Another element of digital voice technologies is echo cancellers, which are used to eliminate echoes. The voice echo path is like an electrical circuit: If a break or a cancellation is made anywhere in the circuit, an echo canceller can eliminate the echo. The easiest place to make the break is with a canceller looking into the local analog/digital telephony network. The echo canceller at the local device cancels local echoes from the hybrid reflection, the echo canceller at the other end of the call eliminates the echoes you hear, and vice versa.

The last part of digital voice technologies is noise generation. As it turns out, silence is not always golden. When speech stops, we generate comfort noise to help assure people that the "circuit" is still live, that the call hasn't dropped. The simple techniques involve playing white or pink noise or replaying the last receiver packet over and over. More sophisticated techniques include options in which the transmitter measures the local noise environment. The transmitter then sends a special comfort noise packet as the last packet before silence. The receiver generates noise based on the comfort noise packet. One of the major issues in carrying voice in a packet form, be it IP, Frame Relay, ATM, or MPLS, is delay, which is discussed in the following section.

Delay, Jitter Buffers, and Error Concealment

Table 9.1 shows some of the myriad sources of delay associated with VoIP. The two columns at the right are based on different codec standards. As you can see, the device sample capture introduces a bit of delay, followed by encoding delay, packetizing and framing delay, queuing delay, access uplink and downlink as well as transmission over the backbone, and various jitters that might be associated with the transmission, the decoding process, and ultimately, the playout process.
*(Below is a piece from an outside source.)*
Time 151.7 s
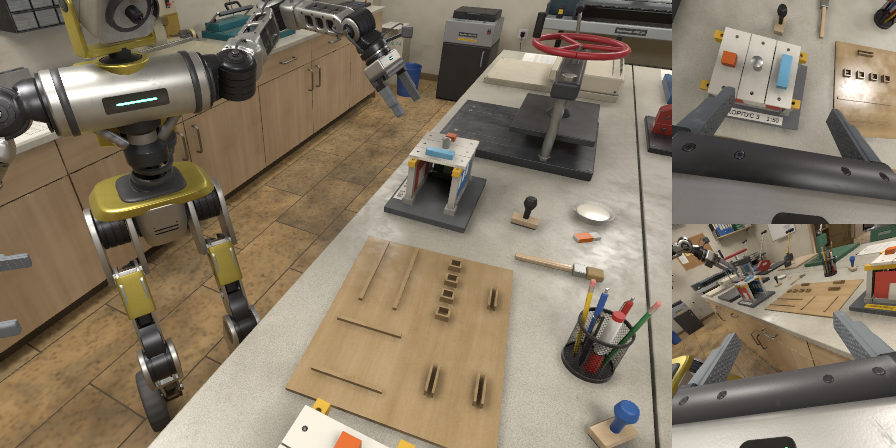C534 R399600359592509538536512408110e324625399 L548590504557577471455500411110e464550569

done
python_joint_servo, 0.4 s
The budget that results is fairly high. In G.711 at 64Kbps, the total delay is 94.6 milliseconds, while with G.729 at 8Kbps, the total delay is 124.1 milliseconds. That's very large, especially when you consider the recommended standards for maximum delay. The ITU-T, for purposes of voice, recommends a maximum delay of 100 milliseconds end to end, with a preference, of course, for much less.
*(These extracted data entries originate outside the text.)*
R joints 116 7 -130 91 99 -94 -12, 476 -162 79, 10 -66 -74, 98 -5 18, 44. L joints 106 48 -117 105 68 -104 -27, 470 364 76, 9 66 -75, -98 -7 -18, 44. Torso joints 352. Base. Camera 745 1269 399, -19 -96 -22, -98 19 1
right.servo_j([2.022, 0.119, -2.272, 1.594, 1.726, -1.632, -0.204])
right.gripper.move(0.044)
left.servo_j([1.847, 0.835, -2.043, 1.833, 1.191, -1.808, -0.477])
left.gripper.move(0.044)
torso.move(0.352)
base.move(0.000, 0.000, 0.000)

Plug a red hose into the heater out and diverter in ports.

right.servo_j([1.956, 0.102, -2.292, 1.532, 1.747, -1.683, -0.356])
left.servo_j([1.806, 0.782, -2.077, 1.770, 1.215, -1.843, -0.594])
Table 9.1. Standards for IP Voice Delay

Source of Delay

G.711/64Kbps Budget (in ms)

G.729/8Kbps Budget (in ms)

Device sample capture



Encode delay (algorithmic delay + processing delay)






Move to output queue/queuing delay



Access (up) link transmission



Backbone network transmission



Access (down) link transmission



Input queue to application



Jitter buffer



Decode processing delay



Device playout delay






Delay is very important in real-time communications. For instance, for video, the ITU-T recommendation is 80 milliseconds maximum end-to-end delay. And when we get into some of the interactive applications such as teleimmersion or videogames, the tolerance for delay is only 30 to 50 milliseconds maximum end to end. There is a lot to consider in adequately addressing the QoS for voice from the standpoint of delay, both end to end and jitter.
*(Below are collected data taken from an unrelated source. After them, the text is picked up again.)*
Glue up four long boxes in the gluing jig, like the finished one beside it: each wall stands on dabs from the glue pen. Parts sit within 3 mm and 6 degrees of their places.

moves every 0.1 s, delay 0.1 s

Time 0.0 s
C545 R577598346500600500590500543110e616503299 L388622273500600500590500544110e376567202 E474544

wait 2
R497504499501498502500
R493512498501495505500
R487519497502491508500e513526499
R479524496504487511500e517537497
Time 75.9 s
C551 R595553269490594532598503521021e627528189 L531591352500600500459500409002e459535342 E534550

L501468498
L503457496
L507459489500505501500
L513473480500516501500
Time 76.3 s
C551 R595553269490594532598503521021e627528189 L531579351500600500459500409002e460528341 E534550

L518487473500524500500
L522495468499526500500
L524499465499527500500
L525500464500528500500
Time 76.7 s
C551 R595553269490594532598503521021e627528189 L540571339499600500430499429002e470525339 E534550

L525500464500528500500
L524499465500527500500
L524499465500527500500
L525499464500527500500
As mentioned earlier in this chapter, speech is inherently isochronous. It occurs in real-time, requires a fixed amount of bandwidth, and is not very tolerant of delays or losses. Transmitters emit packets at fixed intervals, but packet networks have queues. As a result, the receivers see interarrival jitter. What do we do about this? The solution is jitter buffers. There are two varieties: fixed jitter buffers and adaptive jitter buffers. Fixed jitter buffers work as follows: A playout point is set to some fixed number of packets in the future, and the hope is that no packets arrive later than the playout point. Late arrival equals lost packets, so there is a delicate tradeoff between delay-induced impairment and loss-induced impairment. Fixed jitter buffers are useful when delay doesn't matter, as with Internet radio, or with nonstop sources, such as fax. With adaptive jitter buffers, the ideal is to converge to minimal delay with zero loss. You need breathing room to move the playout point to address talk spurt boundaries or silence. Adaptive jitter buffers can do fancy audio processing, such as speeding up or slowing down the rate. They rely on algorithms that adapt the playout point close to measured jitter, and if loss occurs, they back off.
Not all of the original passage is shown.